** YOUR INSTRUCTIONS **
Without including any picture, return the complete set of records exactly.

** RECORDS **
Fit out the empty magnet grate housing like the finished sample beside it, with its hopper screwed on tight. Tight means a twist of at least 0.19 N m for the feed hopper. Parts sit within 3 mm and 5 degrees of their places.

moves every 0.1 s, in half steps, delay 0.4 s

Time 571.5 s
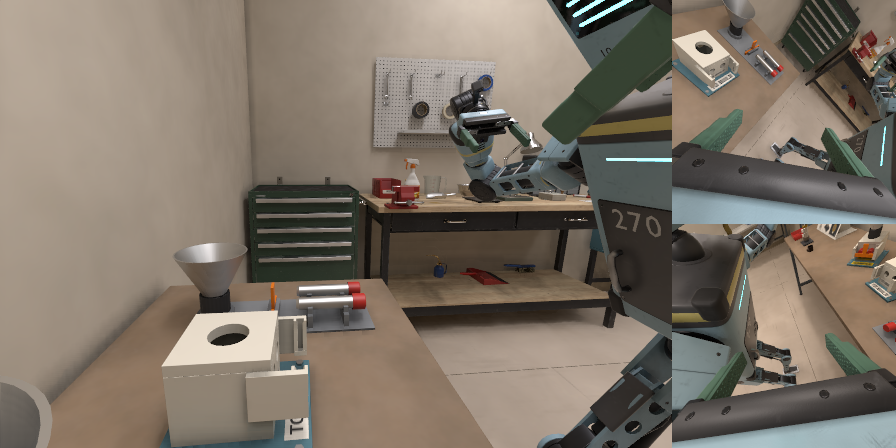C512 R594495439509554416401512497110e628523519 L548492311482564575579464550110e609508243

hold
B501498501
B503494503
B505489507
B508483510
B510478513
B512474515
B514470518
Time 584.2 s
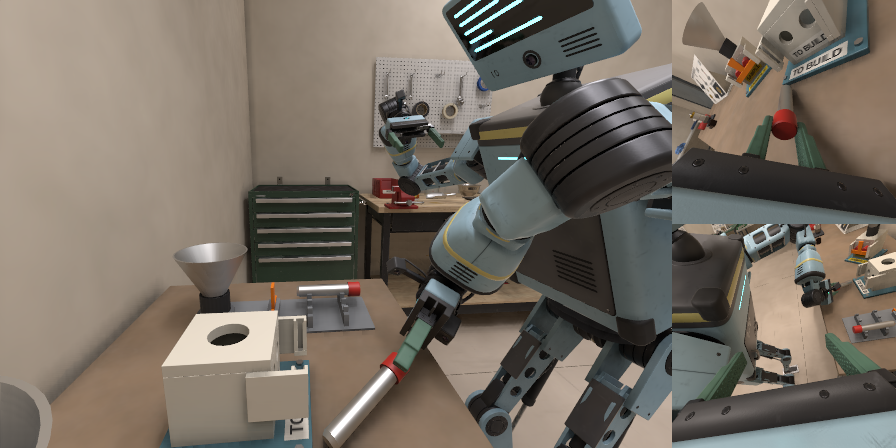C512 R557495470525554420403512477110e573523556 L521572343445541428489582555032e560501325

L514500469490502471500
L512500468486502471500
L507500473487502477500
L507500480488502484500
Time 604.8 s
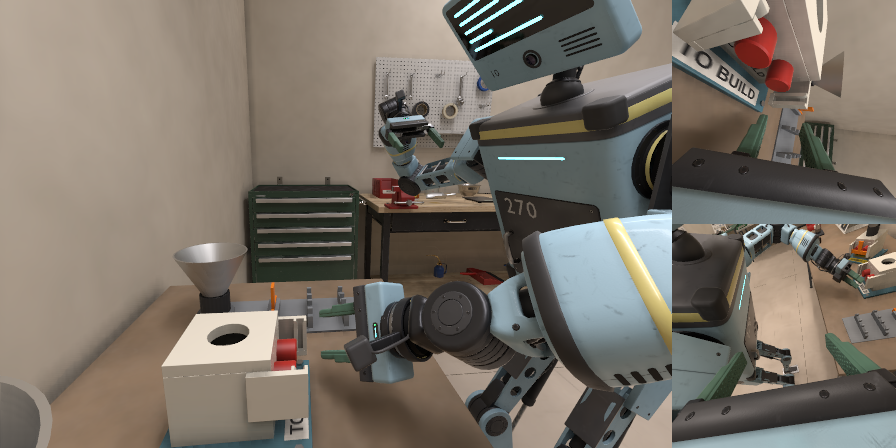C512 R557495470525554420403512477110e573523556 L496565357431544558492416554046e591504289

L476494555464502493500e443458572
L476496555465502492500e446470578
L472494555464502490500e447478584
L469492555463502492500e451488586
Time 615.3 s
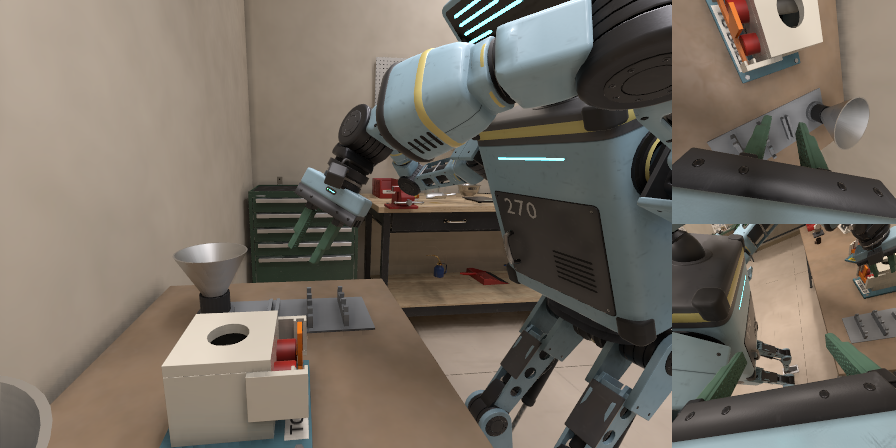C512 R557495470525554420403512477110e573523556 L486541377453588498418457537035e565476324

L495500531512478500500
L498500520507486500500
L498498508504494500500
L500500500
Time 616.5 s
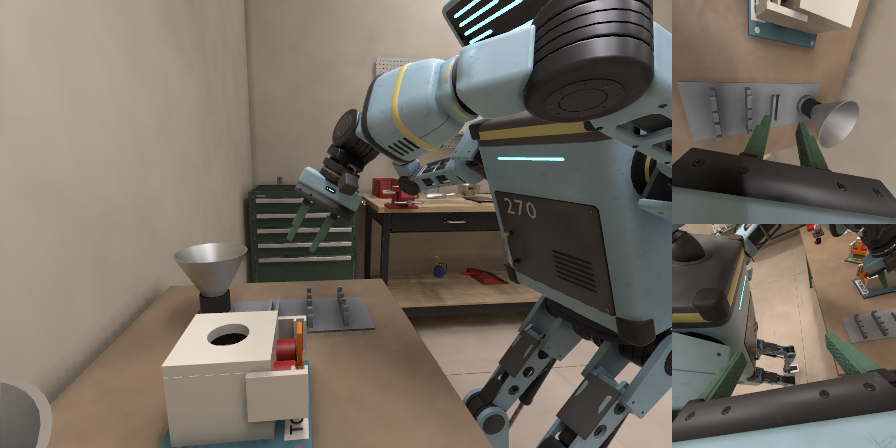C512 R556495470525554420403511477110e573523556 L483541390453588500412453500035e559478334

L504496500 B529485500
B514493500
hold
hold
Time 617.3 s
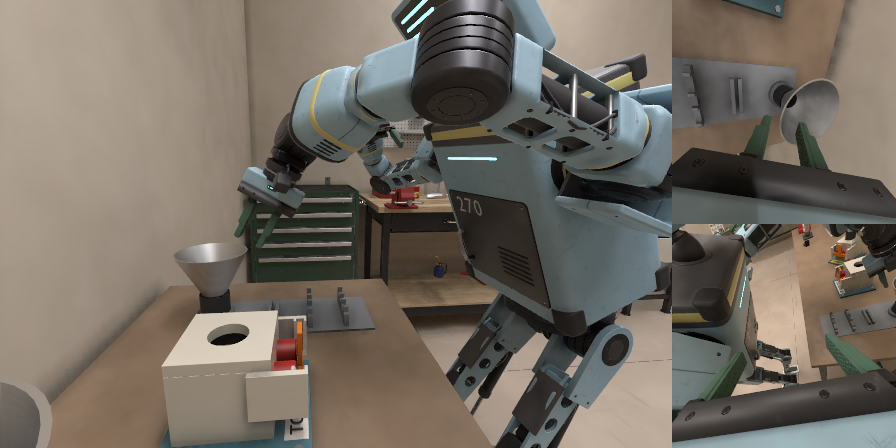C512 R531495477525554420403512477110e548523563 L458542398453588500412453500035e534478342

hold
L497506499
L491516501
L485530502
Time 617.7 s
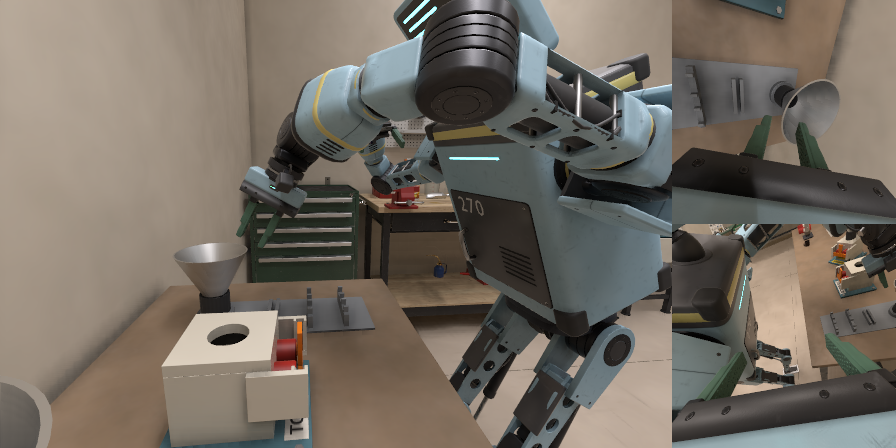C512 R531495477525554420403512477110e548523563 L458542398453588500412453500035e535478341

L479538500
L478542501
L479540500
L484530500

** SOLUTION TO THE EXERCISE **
Fit out the empty magnet grate housing like the finished sample beside it, with its hopper screwed on tight. Tight means a twist of at least 0.19 N m for the feed hopper. Parts sit within 3 mm and 5 degrees of their places.

moves every 0.1 s, in half steps, delay 0.4 s

Time 571.5 s
C512 R594495439509554416401512497110e628523519 L548492311482564575579464550110e609508243

hold
B501498501
B503494503
B505489507
B508483510
B510478513
B512474515
B514470518
Time 584.2 s
C512 R557495470525554420403512477110e573523556 L521572343445541428489582555032e560501325

L514500469490502471500
L512500468486502471500
L507500473487502477500
L507500480488502484500
Time 604.8 s
C512 R557495470525554420403512477110e573523556 L496565357431544558492416554046e591504289

L476494555464502493500e443458572
L476496555465502492500e446470578
L472494555464502490500e447478584
L469492555463502492500e451488586
Time 615.3 s
C512 R557495470525554420403512477110e573523556 L486541377453588498418457537035e565476324

L495500531512478500500
L498500520507486500500
L498498508504494500500
L500500500
Time 616.5 s
C512 R556495470525554420403511477110e573523556 L483541390453588500412453500035e559478334

L504496500 B529485500
B514493500
hold
hold
Time 617.3 s
C512 R531495477525554420403512477110e548523563 L458542398453588500412453500035e534478342

hold
L497506499
L491516501
L485530502
Time 617.7 s
C512 R531495477525554420403512477110e548523563 L458542398453588500412453500035e535478341

L479538500
L478542501
L479540500
L484530500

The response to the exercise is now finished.